I think it's fair to point out that you can categorize encounters under the three pillars: combat, social and exploration. You might be very capable of killing a CR 1/8 Noble, but convincing him to help you might be a very difficult social encounter. You can't fight or talk your way out of a snowstorm; you can only use skills and such to survive it.

So going back to the Hydra: it's given you can't survive combat against it. Can you talk to it? Can you sneak around it or otherwise circumvent it? If yes, what's the difficulty level of those other options. If you can't talk to it (it will ignore you and attack) or circumvent it (it will notice you and attack) you're back to the wall.

Which again defeats the idea of a "beyond deadly" encounter range. You might not survive combat, but there should be a solution in one of the other columns that is applicable. If they are all above deadly, then you have the War Games scenario: the only winning move is not to play.

How about a nice game of chess?
 

Reynard

Legend
So going back to the Hydra: it's given you can't survive combat against it. Can you talk to it? Can you sneak around it or otherwise circumvent it? If yes, what's the difficulty level of those other options. If you can't talk to it (it will ignore you and attack) or circumvent it (it will notice you and attack) you're back to the wall.
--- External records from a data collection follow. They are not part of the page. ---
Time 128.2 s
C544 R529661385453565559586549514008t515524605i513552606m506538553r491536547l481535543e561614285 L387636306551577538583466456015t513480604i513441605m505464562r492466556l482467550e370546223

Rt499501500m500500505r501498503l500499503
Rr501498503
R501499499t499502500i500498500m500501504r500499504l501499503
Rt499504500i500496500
Which again defeats the idea of a "beyond deadly" encounter range. You might not survive combat, but there should be a solution in one of the other columns that is applicable. If they are all above deadly, then you have the War Games scenario: the only winning move is not to play.
I'm still not sure how you are making the leap here. "Beyond Deadly" is a way of categorizing the potential outcome of the fight. It doesn't say anything about other potential solutions. For example, you don't adjust the CR of an encounter (which is based entirely upon the relative power of the creature versus the party in combat) because the PCs come up with a clever non-combat solution. "Beyond Deadly" is just a way of saying APL +10 or whatever. it is informative, not prescriptive.
 

Lanefan

Victoria Rules
I don't need the encounter table to tell me an ancient dragon will kill 3rd level PCs. I need the encounter table to tell me if a young dragon fight will. Of course a high challenge monster will usually win (the luck of the dice notwithstanding). Most creatures above a certain threshold do. The encounter creation rules are mostly for a DM to determine if the fight will NOT kill them. If you're a DM who doesn't care about such things, you ignore the challenge rating and daily XP budget and let the PCs know they are as likely to encounter a 16th level challenge as a 6th. You don't need the DMG to give you permission.
You do, however, need (or at least should be able to expect) the DMG to give some ideas how to handle the ancient Dragon vs 3rd-level party encounter should it arise either by your own devising or by random chance.